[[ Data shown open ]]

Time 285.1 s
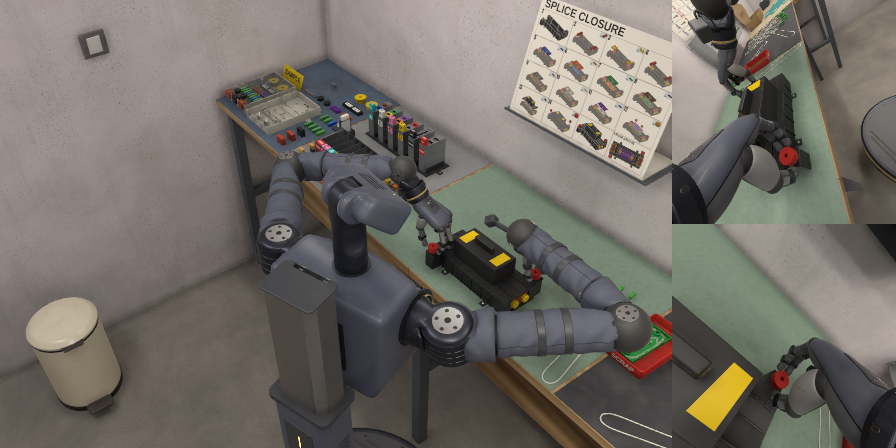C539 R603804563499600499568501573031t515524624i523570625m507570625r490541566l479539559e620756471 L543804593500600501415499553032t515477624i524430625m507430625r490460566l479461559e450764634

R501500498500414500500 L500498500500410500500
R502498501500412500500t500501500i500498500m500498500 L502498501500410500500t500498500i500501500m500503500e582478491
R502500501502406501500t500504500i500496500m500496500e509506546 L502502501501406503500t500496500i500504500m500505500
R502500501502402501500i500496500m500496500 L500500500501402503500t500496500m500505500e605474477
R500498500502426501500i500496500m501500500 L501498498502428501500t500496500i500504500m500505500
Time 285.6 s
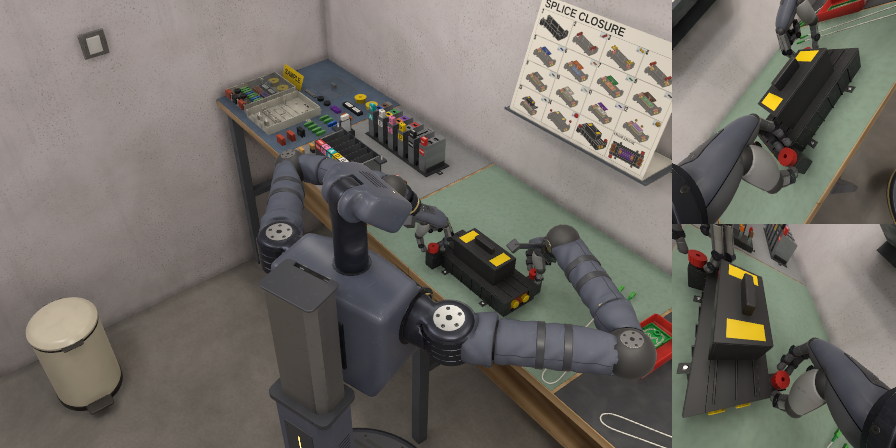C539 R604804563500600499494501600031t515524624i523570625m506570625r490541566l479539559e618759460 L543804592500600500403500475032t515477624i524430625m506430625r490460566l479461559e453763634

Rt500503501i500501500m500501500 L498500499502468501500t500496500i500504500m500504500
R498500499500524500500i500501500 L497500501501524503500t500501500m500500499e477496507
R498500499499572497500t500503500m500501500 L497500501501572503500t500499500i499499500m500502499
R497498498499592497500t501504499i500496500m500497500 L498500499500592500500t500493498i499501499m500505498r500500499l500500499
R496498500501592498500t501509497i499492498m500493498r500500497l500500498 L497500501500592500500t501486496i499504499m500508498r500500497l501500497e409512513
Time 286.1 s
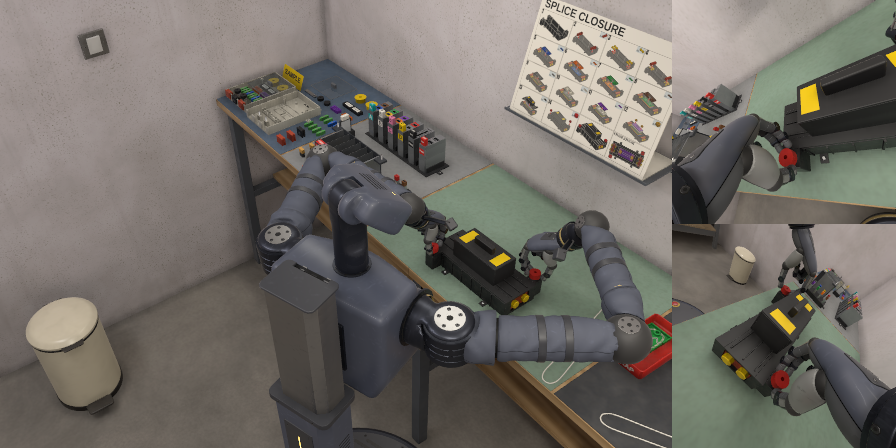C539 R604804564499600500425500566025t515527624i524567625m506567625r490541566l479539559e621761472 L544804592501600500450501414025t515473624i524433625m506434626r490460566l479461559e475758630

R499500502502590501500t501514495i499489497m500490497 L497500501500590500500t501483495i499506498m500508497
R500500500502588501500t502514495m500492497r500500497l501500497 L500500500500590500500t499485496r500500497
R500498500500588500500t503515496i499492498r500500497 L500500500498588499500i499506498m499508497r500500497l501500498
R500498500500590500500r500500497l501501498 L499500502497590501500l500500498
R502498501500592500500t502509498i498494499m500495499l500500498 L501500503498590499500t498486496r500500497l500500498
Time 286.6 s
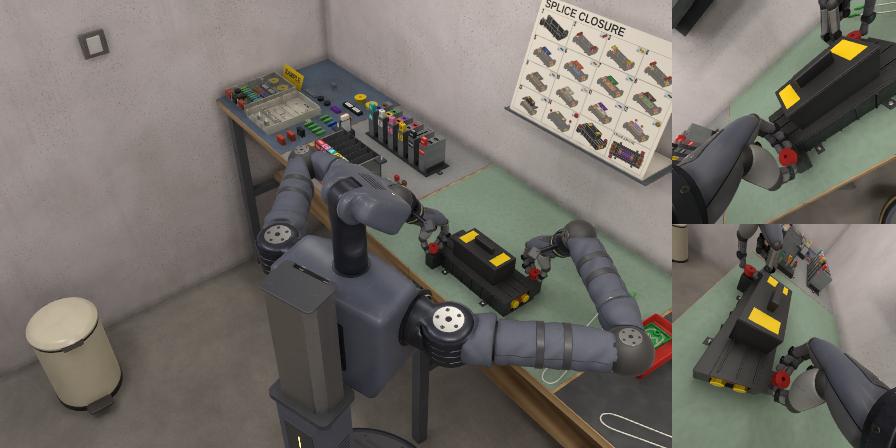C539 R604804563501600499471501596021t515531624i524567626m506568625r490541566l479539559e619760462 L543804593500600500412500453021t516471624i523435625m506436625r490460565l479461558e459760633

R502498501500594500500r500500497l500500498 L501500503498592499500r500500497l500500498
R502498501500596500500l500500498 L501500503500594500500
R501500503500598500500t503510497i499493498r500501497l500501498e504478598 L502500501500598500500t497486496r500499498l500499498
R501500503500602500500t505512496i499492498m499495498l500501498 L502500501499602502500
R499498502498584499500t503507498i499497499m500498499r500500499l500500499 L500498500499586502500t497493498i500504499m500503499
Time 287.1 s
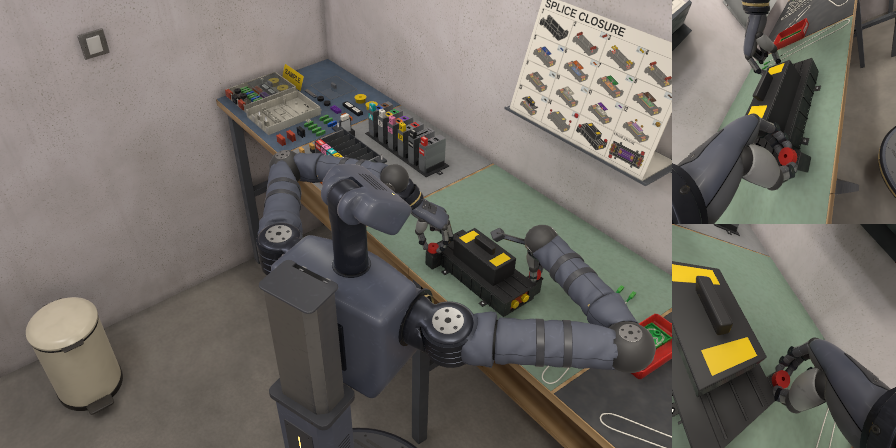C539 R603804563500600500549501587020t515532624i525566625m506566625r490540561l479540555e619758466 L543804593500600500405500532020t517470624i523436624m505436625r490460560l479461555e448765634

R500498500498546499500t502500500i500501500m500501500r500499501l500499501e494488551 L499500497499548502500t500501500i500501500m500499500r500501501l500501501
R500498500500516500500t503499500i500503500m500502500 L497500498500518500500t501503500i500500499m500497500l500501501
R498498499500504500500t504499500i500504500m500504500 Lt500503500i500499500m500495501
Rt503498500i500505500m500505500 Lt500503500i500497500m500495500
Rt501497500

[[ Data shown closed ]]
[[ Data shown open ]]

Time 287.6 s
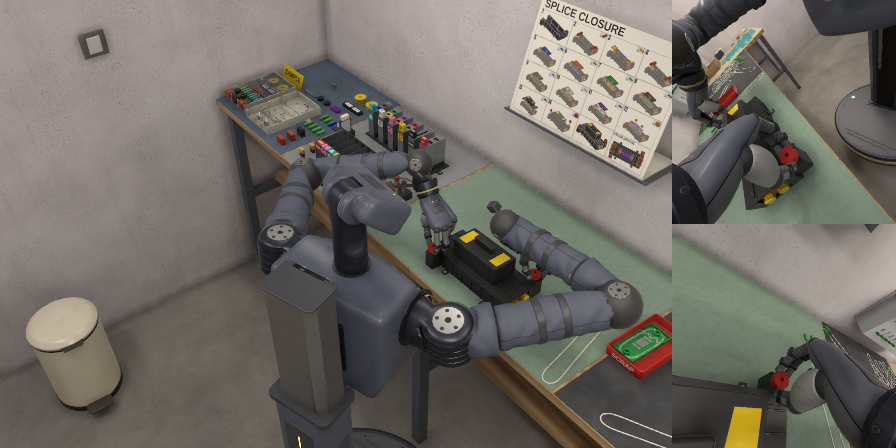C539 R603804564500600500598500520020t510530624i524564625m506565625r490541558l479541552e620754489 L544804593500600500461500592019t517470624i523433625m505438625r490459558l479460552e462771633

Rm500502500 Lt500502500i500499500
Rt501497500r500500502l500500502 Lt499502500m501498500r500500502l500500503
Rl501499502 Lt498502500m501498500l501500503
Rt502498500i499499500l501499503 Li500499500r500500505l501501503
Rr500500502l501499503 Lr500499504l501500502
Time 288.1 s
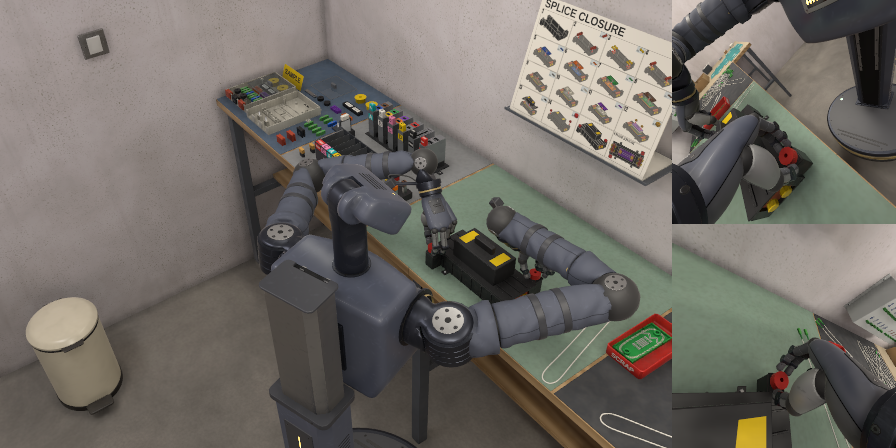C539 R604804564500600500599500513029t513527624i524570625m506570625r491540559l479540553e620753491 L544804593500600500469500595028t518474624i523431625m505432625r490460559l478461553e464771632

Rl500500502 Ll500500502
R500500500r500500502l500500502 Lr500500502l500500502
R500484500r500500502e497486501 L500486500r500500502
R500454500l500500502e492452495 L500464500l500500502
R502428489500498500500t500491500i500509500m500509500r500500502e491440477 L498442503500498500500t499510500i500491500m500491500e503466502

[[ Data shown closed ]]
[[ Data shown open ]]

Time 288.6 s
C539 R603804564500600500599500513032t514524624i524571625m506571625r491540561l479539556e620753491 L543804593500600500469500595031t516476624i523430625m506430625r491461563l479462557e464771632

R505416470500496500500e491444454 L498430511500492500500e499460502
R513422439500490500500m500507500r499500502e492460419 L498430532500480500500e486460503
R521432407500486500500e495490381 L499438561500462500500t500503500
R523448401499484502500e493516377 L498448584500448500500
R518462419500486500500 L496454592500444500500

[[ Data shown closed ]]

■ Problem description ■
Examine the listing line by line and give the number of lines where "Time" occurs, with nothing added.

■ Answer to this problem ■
8